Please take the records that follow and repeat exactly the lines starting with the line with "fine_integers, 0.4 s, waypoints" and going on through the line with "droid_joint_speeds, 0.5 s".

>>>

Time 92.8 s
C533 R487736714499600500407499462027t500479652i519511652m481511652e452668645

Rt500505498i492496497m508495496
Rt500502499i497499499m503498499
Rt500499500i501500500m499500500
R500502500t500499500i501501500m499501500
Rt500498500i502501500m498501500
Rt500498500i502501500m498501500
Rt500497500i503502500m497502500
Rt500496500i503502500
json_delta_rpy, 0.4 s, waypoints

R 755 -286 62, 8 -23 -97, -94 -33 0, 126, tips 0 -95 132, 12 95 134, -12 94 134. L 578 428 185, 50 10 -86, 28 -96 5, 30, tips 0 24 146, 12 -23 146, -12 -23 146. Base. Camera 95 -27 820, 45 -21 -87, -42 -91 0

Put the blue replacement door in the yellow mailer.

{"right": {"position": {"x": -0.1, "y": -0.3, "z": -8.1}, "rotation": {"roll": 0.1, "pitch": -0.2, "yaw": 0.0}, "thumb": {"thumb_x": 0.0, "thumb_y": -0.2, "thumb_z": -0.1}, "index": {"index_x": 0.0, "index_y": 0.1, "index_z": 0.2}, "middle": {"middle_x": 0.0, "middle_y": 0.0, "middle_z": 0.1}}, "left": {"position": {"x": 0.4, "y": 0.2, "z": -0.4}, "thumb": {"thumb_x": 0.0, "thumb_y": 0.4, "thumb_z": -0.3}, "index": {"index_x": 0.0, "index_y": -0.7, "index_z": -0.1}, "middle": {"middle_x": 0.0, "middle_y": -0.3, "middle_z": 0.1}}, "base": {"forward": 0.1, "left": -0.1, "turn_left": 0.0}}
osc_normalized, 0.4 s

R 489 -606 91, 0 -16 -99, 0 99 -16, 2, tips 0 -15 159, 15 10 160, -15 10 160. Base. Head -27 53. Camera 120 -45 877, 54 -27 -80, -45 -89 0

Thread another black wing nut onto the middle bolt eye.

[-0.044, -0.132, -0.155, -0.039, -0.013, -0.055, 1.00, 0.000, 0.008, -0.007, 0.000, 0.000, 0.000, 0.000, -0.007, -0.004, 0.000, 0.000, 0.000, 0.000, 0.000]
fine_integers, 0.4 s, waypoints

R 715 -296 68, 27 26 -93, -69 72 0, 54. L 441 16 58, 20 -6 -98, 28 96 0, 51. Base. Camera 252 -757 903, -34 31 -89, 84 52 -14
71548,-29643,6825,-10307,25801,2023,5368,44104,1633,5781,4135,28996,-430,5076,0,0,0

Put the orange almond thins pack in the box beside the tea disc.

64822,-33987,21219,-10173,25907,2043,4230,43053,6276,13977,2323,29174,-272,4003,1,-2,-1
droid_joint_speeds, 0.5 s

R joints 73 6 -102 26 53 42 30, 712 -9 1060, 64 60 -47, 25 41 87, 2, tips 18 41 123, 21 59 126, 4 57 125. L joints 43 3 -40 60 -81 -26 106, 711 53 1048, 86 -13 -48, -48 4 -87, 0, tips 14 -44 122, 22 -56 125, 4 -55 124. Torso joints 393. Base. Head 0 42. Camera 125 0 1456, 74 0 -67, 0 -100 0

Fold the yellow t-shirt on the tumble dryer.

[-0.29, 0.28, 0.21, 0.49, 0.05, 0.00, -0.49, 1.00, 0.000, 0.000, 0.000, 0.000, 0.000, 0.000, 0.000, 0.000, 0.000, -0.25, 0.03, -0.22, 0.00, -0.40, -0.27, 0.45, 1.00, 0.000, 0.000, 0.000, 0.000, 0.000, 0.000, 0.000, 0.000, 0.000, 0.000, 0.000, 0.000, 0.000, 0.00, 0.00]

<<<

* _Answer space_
fine_integers, 0.4 s, waypoints

R 715 -296 68, 27 26 -93, -69 72 0, 54. L 441 16 58, 20 -6 -98, 28 96 0, 51. Base. Camera 252 -757 903, -34 31 -89, 84 52 -14
71548,-29643,6825,-10307,25801,2023,5368,44104,1633,5781,4135,28996,-430,5076,0,0,0

Put the orange almond thins pack in the box beside the tea disc.

64822,-33987,21219,-10173,25907,2043,4230,43053,6276,13977,2323,29174,-272,4003,1,-2,-1
droid_joint_speeds, 0.5 s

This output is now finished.